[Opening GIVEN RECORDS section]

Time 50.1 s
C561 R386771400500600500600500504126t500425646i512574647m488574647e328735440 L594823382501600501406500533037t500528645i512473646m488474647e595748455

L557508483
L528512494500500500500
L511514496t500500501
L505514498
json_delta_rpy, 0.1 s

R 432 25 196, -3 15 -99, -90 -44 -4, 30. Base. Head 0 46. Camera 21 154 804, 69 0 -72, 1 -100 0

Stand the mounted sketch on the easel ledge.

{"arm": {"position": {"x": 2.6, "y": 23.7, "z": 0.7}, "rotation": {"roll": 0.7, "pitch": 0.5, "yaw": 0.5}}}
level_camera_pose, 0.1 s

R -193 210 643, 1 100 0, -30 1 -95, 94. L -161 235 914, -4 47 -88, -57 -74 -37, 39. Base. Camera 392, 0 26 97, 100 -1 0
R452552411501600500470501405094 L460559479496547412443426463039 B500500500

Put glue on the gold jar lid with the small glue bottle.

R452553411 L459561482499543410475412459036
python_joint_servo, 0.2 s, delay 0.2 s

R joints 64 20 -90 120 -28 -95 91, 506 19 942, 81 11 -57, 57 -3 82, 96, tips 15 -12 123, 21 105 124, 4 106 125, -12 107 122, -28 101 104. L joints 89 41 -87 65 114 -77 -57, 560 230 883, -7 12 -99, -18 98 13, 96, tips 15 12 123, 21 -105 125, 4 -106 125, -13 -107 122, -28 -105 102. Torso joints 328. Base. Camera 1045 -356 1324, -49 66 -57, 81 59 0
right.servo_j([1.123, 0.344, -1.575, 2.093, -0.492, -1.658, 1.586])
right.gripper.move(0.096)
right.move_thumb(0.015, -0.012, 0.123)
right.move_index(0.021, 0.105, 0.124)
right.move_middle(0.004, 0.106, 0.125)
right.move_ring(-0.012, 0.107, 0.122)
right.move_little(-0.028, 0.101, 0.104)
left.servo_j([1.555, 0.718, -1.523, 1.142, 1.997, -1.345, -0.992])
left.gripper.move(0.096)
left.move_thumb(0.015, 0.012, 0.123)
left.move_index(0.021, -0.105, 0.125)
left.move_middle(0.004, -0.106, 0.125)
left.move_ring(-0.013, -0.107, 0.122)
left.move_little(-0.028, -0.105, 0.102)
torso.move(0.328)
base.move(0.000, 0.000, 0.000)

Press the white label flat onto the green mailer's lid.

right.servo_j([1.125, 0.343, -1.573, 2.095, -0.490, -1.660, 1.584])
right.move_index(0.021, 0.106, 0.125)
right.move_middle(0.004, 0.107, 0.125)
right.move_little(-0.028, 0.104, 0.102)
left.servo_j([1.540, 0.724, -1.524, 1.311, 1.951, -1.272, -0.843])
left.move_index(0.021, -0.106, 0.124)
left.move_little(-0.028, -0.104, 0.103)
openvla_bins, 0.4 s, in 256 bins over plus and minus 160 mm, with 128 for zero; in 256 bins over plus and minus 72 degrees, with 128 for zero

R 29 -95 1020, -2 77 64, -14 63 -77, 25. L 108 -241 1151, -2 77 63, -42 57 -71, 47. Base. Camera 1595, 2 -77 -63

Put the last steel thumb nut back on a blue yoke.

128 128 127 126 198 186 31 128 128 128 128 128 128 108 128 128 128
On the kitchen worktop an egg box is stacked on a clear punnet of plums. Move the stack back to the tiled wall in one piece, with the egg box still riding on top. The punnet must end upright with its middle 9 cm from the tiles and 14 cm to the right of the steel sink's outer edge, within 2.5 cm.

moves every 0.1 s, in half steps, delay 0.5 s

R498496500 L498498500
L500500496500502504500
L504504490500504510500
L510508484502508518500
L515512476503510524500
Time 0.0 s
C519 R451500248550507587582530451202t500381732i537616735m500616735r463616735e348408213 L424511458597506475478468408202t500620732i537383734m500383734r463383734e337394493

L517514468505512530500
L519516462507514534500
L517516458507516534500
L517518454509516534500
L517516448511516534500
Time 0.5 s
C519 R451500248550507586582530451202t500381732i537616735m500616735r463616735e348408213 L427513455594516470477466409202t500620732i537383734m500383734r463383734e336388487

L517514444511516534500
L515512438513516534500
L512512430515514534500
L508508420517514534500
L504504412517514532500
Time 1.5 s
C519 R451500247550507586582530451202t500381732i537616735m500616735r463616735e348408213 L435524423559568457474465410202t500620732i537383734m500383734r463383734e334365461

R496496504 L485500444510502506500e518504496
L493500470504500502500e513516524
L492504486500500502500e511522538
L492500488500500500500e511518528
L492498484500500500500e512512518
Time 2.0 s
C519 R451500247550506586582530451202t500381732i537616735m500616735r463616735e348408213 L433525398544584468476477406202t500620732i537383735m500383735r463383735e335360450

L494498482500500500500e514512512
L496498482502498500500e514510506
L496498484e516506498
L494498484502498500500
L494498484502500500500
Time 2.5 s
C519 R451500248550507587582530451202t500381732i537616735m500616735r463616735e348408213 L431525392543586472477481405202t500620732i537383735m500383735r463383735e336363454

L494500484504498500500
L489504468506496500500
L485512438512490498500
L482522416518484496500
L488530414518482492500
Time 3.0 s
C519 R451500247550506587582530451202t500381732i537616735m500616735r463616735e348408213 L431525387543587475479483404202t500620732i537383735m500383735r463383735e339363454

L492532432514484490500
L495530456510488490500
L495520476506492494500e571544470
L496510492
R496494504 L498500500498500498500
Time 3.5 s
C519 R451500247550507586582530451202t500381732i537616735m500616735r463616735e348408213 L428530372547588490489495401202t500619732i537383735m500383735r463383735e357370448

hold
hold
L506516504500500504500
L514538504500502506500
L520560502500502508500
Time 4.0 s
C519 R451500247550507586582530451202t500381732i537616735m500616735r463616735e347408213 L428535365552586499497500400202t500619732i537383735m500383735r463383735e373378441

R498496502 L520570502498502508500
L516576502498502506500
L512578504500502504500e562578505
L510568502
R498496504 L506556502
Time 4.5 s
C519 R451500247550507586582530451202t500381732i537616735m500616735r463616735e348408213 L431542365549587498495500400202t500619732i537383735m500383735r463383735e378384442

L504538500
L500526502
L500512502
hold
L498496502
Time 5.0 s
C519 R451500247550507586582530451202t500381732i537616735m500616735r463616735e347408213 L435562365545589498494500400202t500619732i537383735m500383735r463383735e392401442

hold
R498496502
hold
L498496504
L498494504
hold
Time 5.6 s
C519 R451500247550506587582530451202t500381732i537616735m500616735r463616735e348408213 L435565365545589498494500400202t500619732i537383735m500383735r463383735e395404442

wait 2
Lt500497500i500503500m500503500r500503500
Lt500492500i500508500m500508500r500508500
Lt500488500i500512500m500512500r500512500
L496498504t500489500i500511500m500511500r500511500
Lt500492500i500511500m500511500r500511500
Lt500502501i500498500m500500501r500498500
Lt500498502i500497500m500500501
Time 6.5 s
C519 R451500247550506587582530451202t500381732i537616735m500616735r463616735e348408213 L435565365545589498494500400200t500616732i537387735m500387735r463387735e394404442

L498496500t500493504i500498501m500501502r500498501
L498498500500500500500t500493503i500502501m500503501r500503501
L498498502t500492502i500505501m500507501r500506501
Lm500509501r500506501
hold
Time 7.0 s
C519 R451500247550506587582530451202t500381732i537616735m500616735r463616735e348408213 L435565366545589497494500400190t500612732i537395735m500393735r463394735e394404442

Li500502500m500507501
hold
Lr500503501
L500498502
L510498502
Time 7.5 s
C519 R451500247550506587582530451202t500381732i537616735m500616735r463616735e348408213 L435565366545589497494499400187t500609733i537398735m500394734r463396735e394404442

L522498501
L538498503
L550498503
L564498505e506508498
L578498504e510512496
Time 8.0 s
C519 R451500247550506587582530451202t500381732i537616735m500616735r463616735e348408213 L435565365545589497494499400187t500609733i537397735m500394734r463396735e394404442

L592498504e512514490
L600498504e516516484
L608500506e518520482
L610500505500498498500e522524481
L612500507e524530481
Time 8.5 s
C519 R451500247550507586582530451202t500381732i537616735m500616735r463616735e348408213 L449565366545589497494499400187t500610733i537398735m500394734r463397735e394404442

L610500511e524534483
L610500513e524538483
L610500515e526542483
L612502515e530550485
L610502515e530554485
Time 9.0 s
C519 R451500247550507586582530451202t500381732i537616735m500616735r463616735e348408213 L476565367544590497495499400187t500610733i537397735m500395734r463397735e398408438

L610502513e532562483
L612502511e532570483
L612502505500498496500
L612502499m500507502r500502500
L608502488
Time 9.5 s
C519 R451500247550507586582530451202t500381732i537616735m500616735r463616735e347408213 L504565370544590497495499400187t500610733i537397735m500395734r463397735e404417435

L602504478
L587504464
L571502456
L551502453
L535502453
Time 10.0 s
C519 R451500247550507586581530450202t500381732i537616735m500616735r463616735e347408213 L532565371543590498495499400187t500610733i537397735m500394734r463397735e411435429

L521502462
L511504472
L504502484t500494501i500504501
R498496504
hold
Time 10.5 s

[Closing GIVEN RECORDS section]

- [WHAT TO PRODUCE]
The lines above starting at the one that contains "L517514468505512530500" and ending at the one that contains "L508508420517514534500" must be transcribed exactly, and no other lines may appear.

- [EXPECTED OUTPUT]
L517514468505512530500
L519516462507514534500
L517516458507516534500
L517518454509516534500
L517516448511516534500
Time 0.5 s
C519 R451500248550507586582530451202t500381732i537616735m500616735r463616735e348408213 L427513455594516470477466409202t500620732i537383734m500383734r463383734e336388487

L517514444511516534500
L515512438513516534500
L512512430515514534500
L508508420517514534500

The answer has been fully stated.